Summary of Answers through 2014-11-05
This answer is flagged as community wiki since this is an ever-evolving topic with a lot of nuances, but very few possible answers overall.
The first issue is you must ask yourself what scenario you're optimizing for? This is generally either performance with a single user on the db, or scale with many users on the db. Sometimes the answers are the exact opposite.
For single user optimization
Hint a TABLELOCK
Remove indexes not used in the delete then rebuild them afterward
Batch using something like SET ROWCOUNT 20000 (or whatever, depending on log space) and loop (perhaps with a WAITFOR DELAY) until you get rid of it all (##ROWCOUNT = 0)
If deleting a large % of table, just make a new one and delete the old table
Partition the rows to delete, then drop the parition. [Read more...]
For multi user optimization
Hint row locks
Use the clustered index
Design clustered index to minimize page re-organization if large blocks are deleted
Update "is_deleted" column, then do actual deletion later during a maintenance window
For general optimization
Be sure FKs have indexes on their source tables
Be sure WHERE clause has indexes
Identify the rows to delete in the WHERE clause with a view or derived table instead of referencing the table directly. [Read more...]

To be honest, deleting a million rows from a table scales just as badly as inserting or updating a million rows. It's the size of the rowset that's the problem, and there's not much you can do about that.
My suggestions:
Make sure that the table has a primary key and clustered index (this is vital for all operations).
Make sure that the clustered index is such that minimal page re-organisation would occur if a large block of rows were to be deleted.
Make sure that your selection criteria are SARGable.
Make sure that all your foreign key constraints are currently trusted.

(if the indexes are "unused", why are they there at all?)
One option I've used in the past is to do the work in batches. The crude way would be to use SET ROWCOUNT 20000 (or whatever) and loop (perhaps with a WAITFOR DELAY) until you get rid of it all (##ROWCOUNT = 0).
This might help reduce the impact upon other systems.

The problem is you haven't defined your conditions enough. I.e. what exactly are you optimizing?
For example, is the system down for nightly maintenance and no users are on the system? And are you deleting a large % of the database?
If offline and deleting a large %, may make sense to just build a new table with data to keep, drop the old table, and rename. If deleting a small %, you likely want to batch things in as large batches as your log space allows. It entirely depends on your database, but dropping indexes for the duration of the rebuild may hurt or help -- if even possible due to being "offline".
If you're online, what's the likelihood your deletes are conflicting with user activity (and is user activity predominantly read, update, or what)? Or, are you trying to optimize for user experience or speed of getting your query done? If you're deleting from a table that's frequently updated by other users, you need to batch but with smaller batch sizes. Even if you do something like a table lock to enforce isolation, that doesn't do much good if your delete statement takes an hour.
When you define your conditions better, you can pick one of the other answers here. I like the link in Rob Sanders' post for batching things.
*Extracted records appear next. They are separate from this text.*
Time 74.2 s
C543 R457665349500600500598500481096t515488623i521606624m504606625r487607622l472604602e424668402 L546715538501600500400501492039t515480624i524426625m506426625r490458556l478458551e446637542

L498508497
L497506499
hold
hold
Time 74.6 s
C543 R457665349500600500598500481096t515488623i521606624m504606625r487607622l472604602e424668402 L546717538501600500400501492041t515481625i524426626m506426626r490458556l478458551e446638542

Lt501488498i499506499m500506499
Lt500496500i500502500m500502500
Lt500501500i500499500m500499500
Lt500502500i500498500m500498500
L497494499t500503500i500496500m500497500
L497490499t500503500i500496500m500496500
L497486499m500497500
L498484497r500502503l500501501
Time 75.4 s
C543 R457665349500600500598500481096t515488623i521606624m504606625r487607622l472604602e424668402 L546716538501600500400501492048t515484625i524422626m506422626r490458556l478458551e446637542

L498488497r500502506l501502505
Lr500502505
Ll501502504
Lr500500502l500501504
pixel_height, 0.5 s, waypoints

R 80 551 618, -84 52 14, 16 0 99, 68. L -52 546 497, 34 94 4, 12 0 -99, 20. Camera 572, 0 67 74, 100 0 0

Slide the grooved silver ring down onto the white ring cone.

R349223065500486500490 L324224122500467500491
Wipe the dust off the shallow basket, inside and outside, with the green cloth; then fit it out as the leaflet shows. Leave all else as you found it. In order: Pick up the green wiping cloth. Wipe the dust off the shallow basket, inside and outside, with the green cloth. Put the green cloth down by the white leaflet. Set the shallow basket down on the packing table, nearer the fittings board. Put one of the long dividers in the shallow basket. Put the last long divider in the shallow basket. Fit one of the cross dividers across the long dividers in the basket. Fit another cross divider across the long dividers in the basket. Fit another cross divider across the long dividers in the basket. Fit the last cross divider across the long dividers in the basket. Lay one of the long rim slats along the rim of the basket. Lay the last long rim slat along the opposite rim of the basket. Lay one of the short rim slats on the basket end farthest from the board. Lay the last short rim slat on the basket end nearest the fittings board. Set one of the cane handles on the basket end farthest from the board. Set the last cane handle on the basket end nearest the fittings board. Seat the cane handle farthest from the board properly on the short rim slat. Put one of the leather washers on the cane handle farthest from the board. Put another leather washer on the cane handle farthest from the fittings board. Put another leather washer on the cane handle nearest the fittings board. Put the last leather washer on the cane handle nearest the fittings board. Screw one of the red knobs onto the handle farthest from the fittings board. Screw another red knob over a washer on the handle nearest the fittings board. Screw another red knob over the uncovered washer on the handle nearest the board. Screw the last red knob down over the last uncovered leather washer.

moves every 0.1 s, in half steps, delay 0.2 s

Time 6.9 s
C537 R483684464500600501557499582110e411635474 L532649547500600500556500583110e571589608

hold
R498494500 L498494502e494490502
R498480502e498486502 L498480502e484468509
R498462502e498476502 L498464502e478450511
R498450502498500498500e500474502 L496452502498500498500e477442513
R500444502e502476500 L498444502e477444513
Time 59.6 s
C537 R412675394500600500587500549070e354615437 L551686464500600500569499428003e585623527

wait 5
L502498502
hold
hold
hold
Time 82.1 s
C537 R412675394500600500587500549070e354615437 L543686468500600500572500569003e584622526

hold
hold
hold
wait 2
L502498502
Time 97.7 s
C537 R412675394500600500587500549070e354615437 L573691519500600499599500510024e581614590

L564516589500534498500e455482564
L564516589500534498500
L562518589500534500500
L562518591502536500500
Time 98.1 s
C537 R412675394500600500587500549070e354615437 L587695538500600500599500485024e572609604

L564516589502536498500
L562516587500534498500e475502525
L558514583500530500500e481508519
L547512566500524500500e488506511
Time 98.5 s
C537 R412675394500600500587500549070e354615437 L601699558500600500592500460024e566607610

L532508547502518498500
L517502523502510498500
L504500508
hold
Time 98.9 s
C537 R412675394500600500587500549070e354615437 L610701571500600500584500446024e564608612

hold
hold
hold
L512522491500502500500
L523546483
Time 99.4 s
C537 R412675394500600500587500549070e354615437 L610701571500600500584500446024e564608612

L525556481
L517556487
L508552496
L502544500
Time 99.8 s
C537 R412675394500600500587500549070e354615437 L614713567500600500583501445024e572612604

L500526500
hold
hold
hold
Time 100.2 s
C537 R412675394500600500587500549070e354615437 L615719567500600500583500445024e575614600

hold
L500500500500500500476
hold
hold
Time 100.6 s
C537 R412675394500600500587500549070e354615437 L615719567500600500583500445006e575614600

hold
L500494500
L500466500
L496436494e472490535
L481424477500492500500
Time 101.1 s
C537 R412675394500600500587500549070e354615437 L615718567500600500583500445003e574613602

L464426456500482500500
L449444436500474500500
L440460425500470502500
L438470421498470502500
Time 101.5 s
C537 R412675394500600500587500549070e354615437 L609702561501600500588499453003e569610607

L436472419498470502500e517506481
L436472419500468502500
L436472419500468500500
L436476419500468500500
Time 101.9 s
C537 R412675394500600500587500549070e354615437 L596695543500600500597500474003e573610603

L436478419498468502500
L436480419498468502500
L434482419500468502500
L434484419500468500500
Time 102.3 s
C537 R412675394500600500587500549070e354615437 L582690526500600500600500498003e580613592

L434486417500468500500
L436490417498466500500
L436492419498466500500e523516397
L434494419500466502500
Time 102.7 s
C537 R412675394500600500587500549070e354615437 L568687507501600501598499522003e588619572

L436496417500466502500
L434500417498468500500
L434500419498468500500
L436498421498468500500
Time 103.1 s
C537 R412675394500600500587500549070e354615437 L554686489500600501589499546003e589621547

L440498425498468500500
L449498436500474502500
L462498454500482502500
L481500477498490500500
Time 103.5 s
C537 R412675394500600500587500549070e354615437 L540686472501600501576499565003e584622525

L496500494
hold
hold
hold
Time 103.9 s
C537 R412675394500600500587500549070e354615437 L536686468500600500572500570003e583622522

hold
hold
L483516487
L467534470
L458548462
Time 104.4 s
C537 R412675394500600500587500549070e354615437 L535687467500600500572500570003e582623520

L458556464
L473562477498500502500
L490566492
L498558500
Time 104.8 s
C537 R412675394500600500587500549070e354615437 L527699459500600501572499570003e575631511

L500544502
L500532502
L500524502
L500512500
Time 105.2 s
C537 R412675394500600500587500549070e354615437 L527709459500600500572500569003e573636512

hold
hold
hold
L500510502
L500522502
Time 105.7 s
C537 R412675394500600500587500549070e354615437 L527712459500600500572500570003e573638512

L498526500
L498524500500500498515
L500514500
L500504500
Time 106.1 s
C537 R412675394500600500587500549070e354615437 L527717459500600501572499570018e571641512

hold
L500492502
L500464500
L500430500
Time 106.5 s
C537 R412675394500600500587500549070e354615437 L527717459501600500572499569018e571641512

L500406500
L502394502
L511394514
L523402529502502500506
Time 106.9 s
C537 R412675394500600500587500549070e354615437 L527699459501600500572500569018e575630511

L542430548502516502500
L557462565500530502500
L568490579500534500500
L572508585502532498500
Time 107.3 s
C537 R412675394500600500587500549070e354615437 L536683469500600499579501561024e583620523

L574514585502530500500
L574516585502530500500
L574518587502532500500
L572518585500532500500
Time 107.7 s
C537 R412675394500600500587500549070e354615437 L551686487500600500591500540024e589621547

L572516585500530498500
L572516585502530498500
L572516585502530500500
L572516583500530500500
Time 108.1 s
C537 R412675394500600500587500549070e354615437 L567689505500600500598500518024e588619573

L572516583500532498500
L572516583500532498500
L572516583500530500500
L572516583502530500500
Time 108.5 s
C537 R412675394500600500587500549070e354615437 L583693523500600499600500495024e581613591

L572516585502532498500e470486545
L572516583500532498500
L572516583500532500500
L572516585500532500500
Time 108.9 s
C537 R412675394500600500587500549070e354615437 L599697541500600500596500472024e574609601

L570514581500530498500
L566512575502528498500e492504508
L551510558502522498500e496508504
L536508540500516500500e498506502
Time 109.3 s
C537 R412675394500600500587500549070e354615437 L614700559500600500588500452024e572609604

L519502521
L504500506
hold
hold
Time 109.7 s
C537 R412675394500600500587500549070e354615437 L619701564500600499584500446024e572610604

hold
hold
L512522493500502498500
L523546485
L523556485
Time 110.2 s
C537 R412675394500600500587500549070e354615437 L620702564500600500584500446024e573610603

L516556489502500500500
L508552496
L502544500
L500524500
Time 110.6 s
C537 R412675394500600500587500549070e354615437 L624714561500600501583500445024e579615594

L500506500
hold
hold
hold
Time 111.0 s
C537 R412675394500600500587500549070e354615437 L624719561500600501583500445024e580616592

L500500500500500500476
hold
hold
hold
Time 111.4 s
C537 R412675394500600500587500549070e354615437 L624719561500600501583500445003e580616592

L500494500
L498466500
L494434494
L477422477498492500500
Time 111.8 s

If you have lots of foreign key tables, start at the bottom of the chain and work up. The final delete will go faster and block less things if there are no child records to cascade delete (which I would NOT turn on if I had a large number fo child tables as it will kill performance).
Delete in batches.
If you have foreign key tables that are no longer being used (you'd be surprised how often production databses end up with old tables nobody will get rid of), get rid of them or at least break the FK/PK connection. No sense cheking a table for records if it isn't being used.
Don't delete - mark records as delted and then exclude marked records from all queries. This is best set up at the time of database design. A lot of people use this because it is also the best fastest way to get back records accidentlally deleted. But it is a lot of work to set up in an already existing system.

I'll add another one to this:
Make sure your transaction isolation level and database options are set appropriately. If your SQL server is set not to use row versioning, or you're using an isolation level on other queries where you will wait for the rows to be deleted, you could be setting yourself up for some very poor performance while the operation is happening.

On very large tables where you have a very specific set of criteria for deletes, you could also partition the table, switch out the partition, and then process the deletions.
The SQLCAT team has been using this technique on really really large volumes of data. I found some references to it here but I'll try and find something more definitive.

I think, the big trap with delete that kill the performance is that sql after each row deleted, it updates all the related indexes for any column in this row. what about delting all indexes before bulk delete?

There are deletes and then there are deletes. If you are aging out data as part of a trim job, you will hopefully be able to delete contiguous blocks of rows by clustered key. If you have to age out data from a high volume table that is not contiguous it is very very painful.

If it is true that UPDATES are faster than DELETES, you could add a status column called DELETED and filter on it in your selects. Then run a proc at night that does the actual deletes.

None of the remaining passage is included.